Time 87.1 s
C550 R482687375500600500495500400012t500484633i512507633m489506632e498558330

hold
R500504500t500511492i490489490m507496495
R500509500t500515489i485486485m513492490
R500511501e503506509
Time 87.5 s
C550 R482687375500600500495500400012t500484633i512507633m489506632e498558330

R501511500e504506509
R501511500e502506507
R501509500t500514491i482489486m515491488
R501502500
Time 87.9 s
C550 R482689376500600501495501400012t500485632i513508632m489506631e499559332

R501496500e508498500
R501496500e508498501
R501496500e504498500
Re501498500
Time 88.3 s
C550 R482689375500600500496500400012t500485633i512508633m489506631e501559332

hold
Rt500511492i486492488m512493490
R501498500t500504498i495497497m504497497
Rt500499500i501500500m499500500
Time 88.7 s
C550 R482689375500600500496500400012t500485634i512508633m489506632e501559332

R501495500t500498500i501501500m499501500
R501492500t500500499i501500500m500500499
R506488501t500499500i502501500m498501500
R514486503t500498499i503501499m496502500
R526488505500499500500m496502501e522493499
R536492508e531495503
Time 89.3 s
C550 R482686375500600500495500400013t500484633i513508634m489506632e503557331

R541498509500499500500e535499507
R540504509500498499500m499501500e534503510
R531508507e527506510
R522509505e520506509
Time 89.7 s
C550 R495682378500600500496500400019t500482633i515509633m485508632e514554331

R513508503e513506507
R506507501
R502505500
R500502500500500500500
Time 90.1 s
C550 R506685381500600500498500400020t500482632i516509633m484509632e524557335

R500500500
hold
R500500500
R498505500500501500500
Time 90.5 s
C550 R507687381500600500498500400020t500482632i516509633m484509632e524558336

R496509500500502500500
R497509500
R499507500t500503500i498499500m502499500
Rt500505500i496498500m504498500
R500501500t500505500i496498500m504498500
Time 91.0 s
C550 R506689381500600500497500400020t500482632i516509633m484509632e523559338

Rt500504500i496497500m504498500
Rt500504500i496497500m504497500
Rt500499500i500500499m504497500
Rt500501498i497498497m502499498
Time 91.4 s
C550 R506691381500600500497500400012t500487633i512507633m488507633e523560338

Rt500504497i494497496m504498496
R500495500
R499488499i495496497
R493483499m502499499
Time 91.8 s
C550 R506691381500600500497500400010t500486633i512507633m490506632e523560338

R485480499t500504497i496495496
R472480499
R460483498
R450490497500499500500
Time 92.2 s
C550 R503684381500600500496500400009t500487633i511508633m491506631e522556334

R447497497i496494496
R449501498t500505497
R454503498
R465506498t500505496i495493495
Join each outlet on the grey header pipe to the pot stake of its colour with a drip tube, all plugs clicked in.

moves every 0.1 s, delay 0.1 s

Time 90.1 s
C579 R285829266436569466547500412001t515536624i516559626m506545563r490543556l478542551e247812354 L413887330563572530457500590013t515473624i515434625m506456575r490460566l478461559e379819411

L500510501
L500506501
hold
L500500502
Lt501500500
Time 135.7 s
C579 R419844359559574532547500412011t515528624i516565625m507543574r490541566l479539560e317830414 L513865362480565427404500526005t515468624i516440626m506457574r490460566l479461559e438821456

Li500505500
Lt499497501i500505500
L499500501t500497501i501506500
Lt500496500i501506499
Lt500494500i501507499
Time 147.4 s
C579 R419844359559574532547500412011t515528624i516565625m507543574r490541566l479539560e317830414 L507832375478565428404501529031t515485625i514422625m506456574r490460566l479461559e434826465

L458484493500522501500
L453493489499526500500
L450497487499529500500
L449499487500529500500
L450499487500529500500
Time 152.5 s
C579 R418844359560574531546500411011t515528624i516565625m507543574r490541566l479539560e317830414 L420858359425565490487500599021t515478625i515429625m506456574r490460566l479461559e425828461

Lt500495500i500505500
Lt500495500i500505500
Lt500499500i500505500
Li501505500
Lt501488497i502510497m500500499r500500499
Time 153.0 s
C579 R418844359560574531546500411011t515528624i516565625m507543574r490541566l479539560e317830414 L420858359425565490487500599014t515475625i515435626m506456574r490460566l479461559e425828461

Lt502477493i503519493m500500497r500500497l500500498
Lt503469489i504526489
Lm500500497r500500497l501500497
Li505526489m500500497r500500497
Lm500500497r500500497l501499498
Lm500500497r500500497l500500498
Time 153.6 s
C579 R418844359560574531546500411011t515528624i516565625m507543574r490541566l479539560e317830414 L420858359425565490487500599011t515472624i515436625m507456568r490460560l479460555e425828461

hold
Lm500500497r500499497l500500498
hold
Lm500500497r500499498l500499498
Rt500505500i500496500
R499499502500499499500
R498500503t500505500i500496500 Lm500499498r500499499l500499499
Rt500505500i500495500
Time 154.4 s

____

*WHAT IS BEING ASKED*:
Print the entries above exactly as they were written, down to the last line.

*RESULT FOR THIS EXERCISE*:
Time 87.1 s
C550 R482687375500600500495500400012t500484633i512507633m489506632e498558330

hold
R500504500t500511492i490489490m507496495
R500509500t500515489i485486485m513492490
R500511501e503506509
Time 87.5 s
C550 R482687375500600500495500400012t500484633i512507633m489506632e498558330

R501511500e504506509
R501511500e502506507
R501509500t500514491i482489486m515491488
R501502500
Time 87.9 s
C550 R482689376500600501495501400012t500485632i513508632m489506631e499559332

R501496500e508498500
R501496500e508498501
R501496500e504498500
Re501498500
Time 88.3 s
C550 R482689375500600500496500400012t500485633i512508633m489506631e501559332

hold
Rt500511492i486492488m512493490
R501498500t500504498i495497497m504497497
Rt500499500i501500500m499500500
Time 88.7 s
C550 R482689375500600500496500400012t500485634i512508633m489506632e501559332

R501495500t500498500i501501500m499501500
R501492500t500500499i501500500m500500499
R506488501t500499500i502501500m498501500
R514486503t500498499i503501499m496502500
R526488505500499500500m496502501e522493499
R536492508e531495503
Time 89.3 s
C550 R482686375500600500495500400013t500484633i513508634m489506632e503557331

R541498509500499500500e535499507
R540504509500498499500m499501500e534503510
R531508507e527506510
R522509505e520506509
Time 89.7 s
C550 R495682378500600500496500400019t500482633i515509633m485508632e514554331

R513508503e513506507
R506507501
R502505500
R500502500500500500500
Time 90.1 s
C550 R506685381500600500498500400020t500482632i516509633m484509632e524557335

R500500500
hold
R500500500
R498505500500501500500
Time 90.5 s
C550 R507687381500600500498500400020t500482632i516509633m484509632e524558336

R496509500500502500500
R497509500
R499507500t500503500i498499500m502499500
Rt500505500i496498500m504498500
R500501500t500505500i496498500m504498500
Time 91.0 s
C550 R506689381500600500497500400020t500482632i516509633m484509632e523559338

Rt500504500i496497500m504498500
Rt500504500i496497500m504497500
Rt500499500i500500499m504497500
Rt500501498i497498497m502499498
Time 91.4 s
C550 R506691381500600500497500400012t500487633i512507633m488507633e523560338

Rt500504497i494497496m504498496
R500495500
R499488499i495496497
R493483499m502499499
Time 91.8 s
C550 R506691381500600500497500400010t500486633i512507633m490506632e523560338

R485480499t500504497i496495496
R472480499
R460483498
R450490497500499500500
Time 92.2 s
C550 R503684381500600500496500400009t500487633i511508633m491506631e522556334

R447497497i496494496
R449501498t500505497
R454503498
R465506498t500505496i495493495
Join each outlet on the grey header pipe to the pot stake of its colour with a drip tube, all plugs clicked in.

moves every 0.1 s, delay 0.1 s

Time 90.1 s
C579 R285829266436569466547500412001t515536624i516559626m506545563r490543556l478542551e247812354 L413887330563572530457500590013t515473624i515434625m506456575r490460566l478461559e379819411

L500510501
L500506501
hold
L500500502
Lt501500500
Time 135.7 s
C579 R419844359559574532547500412011t515528624i516565625m507543574r490541566l479539560e317830414 L513865362480565427404500526005t515468624i516440626m506457574r490460566l479461559e438821456

Li500505500
Lt499497501i500505500
L499500501t500497501i501506500
Lt500496500i501506499
Lt500494500i501507499
Time 147.4 s
C579 R419844359559574532547500412011t515528624i516565625m507543574r490541566l479539560e317830414 L507832375478565428404501529031t515485625i514422625m506456574r490460566l479461559e434826465

L458484493500522501500
L453493489499526500500
L450497487499529500500
L449499487500529500500
L450499487500529500500
Time 152.5 s
C579 R418844359560574531546500411011t515528624i516565625m507543574r490541566l479539560e317830414 L420858359425565490487500599021t515478625i515429625m506456574r490460566l479461559e425828461

Lt500495500i500505500
Lt500495500i500505500
Lt500499500i500505500
Li501505500
Lt501488497i502510497m500500499r500500499
Time 153.0 s
C579 R418844359560574531546500411011t515528624i516565625m507543574r490541566l479539560e317830414 L420858359425565490487500599014t515475625i515435626m506456574r490460566l479461559e425828461

Lt502477493i503519493m500500497r500500497l500500498
Lt503469489i504526489
Lm500500497r500500497l501500497
Li505526489m500500497r500500497
Lm500500497r500500497l501499498
Lm500500497r500500497l500500498
Time 153.6 s
C579 R418844359560574531546500411011t515528624i516565625m507543574r490541566l479539560e317830414 L420858359425565490487500599011t515472624i515436625m507456568r490460560l479460555e425828461

hold
Lm500500497r500499497l500500498
hold
Lm500500497r500499498l500499498
Rt500505500i500496500
R499499502500499499500
R498500503t500505500i500496500 Lm500499498r500499499l500499499
Rt500505500i500495500
Time 154.4 s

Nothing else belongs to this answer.